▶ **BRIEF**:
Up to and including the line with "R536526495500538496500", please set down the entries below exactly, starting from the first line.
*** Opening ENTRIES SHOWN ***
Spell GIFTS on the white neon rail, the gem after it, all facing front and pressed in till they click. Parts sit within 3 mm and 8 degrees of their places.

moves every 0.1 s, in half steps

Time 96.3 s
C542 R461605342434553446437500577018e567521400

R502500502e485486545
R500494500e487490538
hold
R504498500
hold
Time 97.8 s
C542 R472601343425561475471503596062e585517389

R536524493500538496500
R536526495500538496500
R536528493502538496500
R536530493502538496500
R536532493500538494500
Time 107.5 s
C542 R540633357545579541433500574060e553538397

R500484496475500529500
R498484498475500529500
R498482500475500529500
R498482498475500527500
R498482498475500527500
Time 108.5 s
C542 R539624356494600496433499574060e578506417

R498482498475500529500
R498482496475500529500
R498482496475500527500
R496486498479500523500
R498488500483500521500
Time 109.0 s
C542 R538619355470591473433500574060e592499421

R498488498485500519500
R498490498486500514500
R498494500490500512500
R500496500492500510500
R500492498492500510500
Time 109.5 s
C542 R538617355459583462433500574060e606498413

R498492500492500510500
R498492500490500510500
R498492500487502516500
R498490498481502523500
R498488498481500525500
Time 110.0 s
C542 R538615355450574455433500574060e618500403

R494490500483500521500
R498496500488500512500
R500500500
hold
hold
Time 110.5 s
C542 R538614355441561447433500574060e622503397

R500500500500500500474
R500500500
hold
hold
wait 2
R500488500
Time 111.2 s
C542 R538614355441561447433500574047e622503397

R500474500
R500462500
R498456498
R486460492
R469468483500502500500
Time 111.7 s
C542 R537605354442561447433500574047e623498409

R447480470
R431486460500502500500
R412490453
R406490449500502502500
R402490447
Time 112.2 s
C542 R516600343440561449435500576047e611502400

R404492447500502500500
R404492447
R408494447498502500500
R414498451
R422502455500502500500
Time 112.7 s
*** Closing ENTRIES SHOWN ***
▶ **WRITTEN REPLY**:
Spell GIFTS on the white neon rail, the gem after it, all facing front and pressed in till they click. Parts sit within 3 mm and 8 degrees of their places.

moves every 0.1 s, in half steps

Time 96.3 s
C542 R461605342434553446437500577018e567521400

R502500502e485486545
R500494500e487490538
hold
R504498500
hold
Time 97.8 s
C542 R472601343425561475471503596062e585517389

R536524493500538496500
R536526495500538496500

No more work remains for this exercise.